For a long moment, I can’t move.
My room feels wrong,too quiet, too cold. The kind of cold that doesn’t come from weather, but from something unseen moving through the air. My breath trembles out in shallow bursts as my eyes stay fixed on the window.
It’s wide open.
The curtain flaps gently, pushed by a breeze that carries the faint smell of rain. But the weather report said nothing about rain. The sky was clear when I went to bed.
I force myself to stand even though my legs feel like they’re made of wet sand. My hand reaches toward the window frame, stopping halfway when I notice something else, something worse.
Scratches.
Not on the desk this time.
On the window sill itself.
Thin, sharp lines, three of them, dragged diagonally like claws had scraped across the wood.
My throat closes.
Someone or something opened this window.
I swallow hard and step back. My heel hits the leg of my table, and my notebook shifts on the surface. The page with the message, CHOOSE A DOOR, stares up at me in uneven, jagged lettering.
I didn’t write it.
I know I didn’t write it.
And the handwriting… it’s not fully human. The letters bend in odd ways, sharp corners where curves should be, like whoever wrote it didn’t understand how hands work.
A voice flickers through my mind, deep, distorted, the same one from the dream.
You’re running out of time, Zina.
I shake my head, backing away until my spine hits the wall. My hands are trembling. Even the shadows in the corners of my room feel thicker, waiting.
I grab my phone quickly and check the time.
2:41 a.m.
Too late to wake my mom. Too early to call Jide or Kelechi. Even if I tried, what would I say?
“Hi, good morning, I think someone broke into my dream and into my room”?
No one would believe that except the two people who already know how strange my life is.
I close the window, lock it, and draw the curtains tight. Then I sit on the edge of my bed, gripping the blanket as though it could protect me from something supernatural.
But sleep doesn’t come.
I stay awake until the sky starts to lighten, replaying every detail of the dream, the bleeding door, the shadow man, the hand reaching toward me, the stranger who whispered in my ear and the open window that shouldn’t have been open.
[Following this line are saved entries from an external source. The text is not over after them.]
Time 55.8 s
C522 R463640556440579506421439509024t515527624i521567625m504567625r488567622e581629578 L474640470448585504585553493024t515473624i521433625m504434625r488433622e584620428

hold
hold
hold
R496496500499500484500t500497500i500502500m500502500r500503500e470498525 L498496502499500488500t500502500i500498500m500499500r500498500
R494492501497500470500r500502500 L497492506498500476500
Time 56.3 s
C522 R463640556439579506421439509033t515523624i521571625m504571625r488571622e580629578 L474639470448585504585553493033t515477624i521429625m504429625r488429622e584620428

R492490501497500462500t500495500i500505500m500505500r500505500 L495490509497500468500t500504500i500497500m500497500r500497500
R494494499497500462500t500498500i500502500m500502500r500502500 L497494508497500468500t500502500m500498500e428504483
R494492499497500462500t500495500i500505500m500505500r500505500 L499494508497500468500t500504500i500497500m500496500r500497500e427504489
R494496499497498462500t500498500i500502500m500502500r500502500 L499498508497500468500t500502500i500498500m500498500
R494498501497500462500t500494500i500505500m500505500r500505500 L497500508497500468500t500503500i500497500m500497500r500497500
By the time my mom knocks gently on my door, my eyes burn like I’ve spent the entire night crying.
Which is partly true.
“Zina, you’re going to be late,” she says through the door.
I manage a weak, “I’m coming.”
I stand up slowly, feeling older than sixteen. Much older.
And much more afraid.
Morning light makes everything look normal again.
Except nothing is normal.
The scratches on the window sill remain. The notebook page sits exactly where I left it. The heaviness from the night has faded a little, but a tight, restless pressure still hangs in the back of my chest.
I get ready for school slowly, my fingers fumbling over buttons they’ve closed thousands of times. I avoid my own reflection, I look tired, drained, haunted.
At breakfast, Mom eyes me suspiciously.
“You didn’t sleep well,” she observes.
I force a smile. “Just nightmares again.”
She sighs. “Zina, maybe you’re reading too many horror stories before bed. Or watching those creepy t****k videos. Dreams don’t have power over you unless you let them.”
If only she knew.
I nod silently.
She places a hand on my shoulder. “Tell me if it gets worse.”
I almost do.
But what comes out would sound insane.
Instead, I mumble, “I will,” grab my bag, and leave quickly so she won’t notice how my hands are still shaking.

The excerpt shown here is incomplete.